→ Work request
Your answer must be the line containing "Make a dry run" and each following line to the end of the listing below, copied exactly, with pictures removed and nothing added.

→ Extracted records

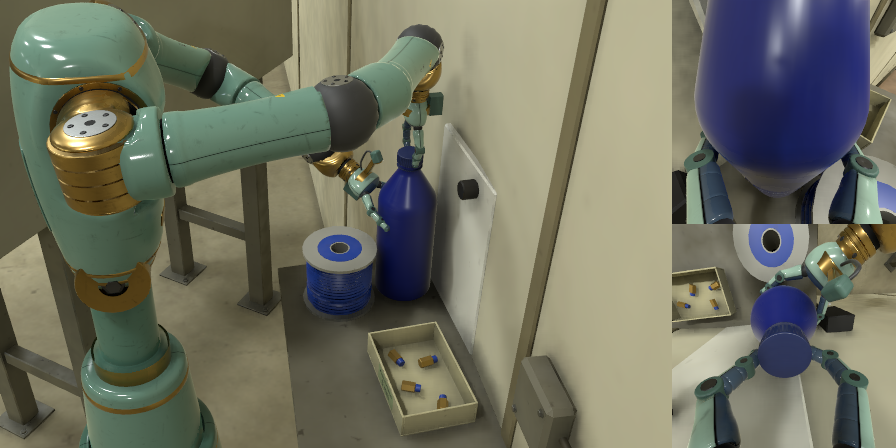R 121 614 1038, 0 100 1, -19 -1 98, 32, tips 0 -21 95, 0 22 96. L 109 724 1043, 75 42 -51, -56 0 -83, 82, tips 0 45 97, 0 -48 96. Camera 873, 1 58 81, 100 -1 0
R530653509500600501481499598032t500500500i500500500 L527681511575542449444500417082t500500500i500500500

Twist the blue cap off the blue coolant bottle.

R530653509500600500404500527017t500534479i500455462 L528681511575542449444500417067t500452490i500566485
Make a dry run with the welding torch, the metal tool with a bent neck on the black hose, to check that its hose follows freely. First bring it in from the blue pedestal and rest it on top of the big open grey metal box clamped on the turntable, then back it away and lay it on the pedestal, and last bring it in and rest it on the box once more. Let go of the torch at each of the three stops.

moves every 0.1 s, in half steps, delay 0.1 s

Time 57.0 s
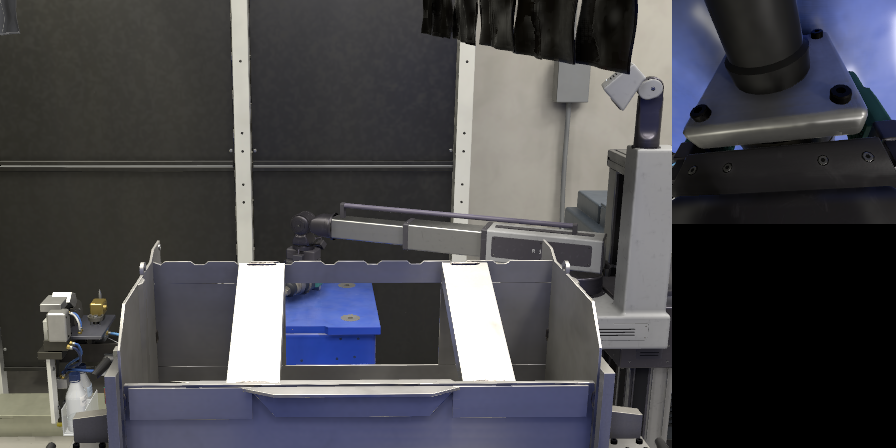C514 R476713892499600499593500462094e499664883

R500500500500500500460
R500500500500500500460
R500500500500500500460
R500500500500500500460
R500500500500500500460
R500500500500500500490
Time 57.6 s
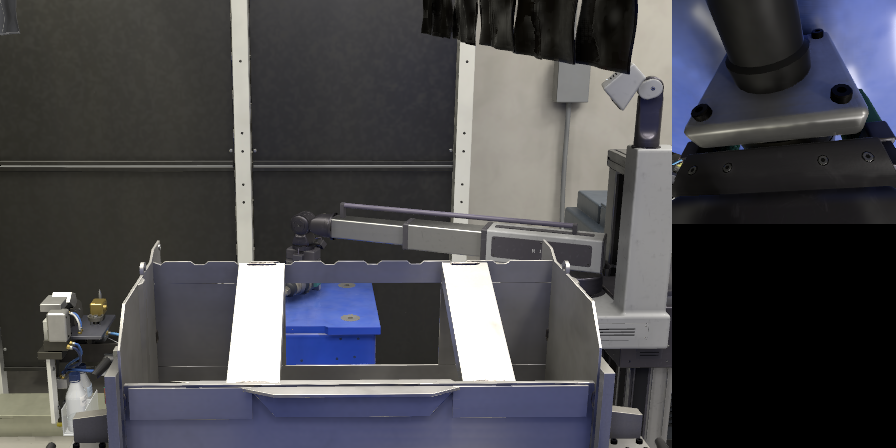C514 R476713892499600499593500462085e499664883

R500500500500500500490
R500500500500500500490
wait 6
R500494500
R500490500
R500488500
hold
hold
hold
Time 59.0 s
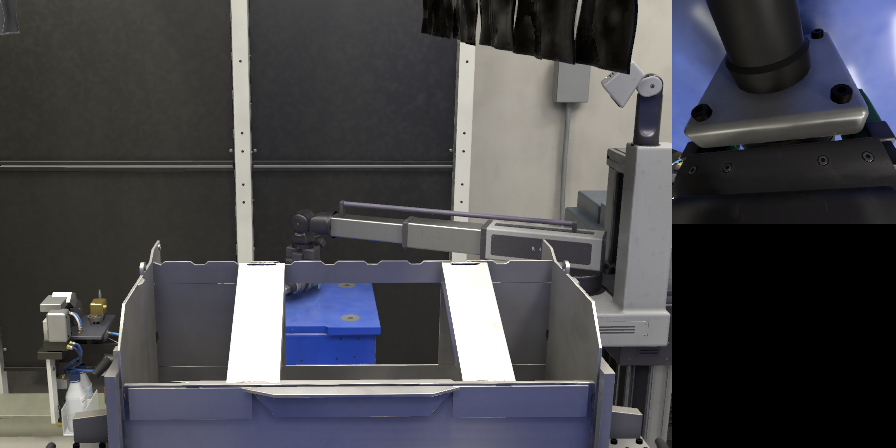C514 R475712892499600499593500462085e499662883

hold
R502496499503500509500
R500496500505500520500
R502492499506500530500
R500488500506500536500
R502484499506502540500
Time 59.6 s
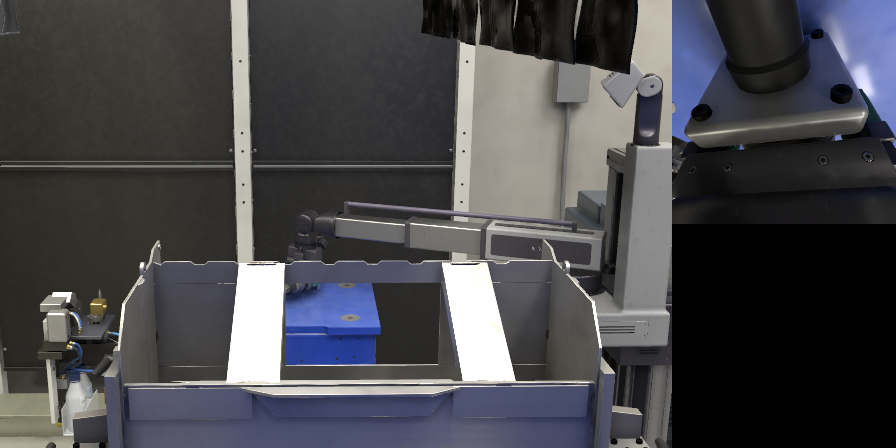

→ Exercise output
Make a dry run with the welding torch, the metal tool with a bent neck on the black hose, to check that its hose follows freely. First bring it in from the blue pedestal and rest it on top of the big open grey metal box clamped on the turntable, then back it away and lay it on the pedestal, and last bring it in and rest it on the box once more. Let go of the torch at each of the three stops.

moves every 0.1 s, in half steps, delay 0.1 s

Time 57.0 s
C514 R476713892499600499593500462094e499664883

R500500500500500500460
R500500500500500500460
R500500500500500500460
R500500500500500500460
R500500500500500500460
R500500500500500500490
Time 57.6 s
C514 R476713892499600499593500462085e499664883

R500500500500500500490
R500500500500500500490
wait 6
R500494500
R500490500
R500488500
hold
hold
hold
Time 59.0 s
C514 R475712892499600499593500462085e499662883

hold
R502496499503500509500
R500496500505500520500
R502492499506500530500
R500488500506500536500
R502484499506502540500
Time 59.6 s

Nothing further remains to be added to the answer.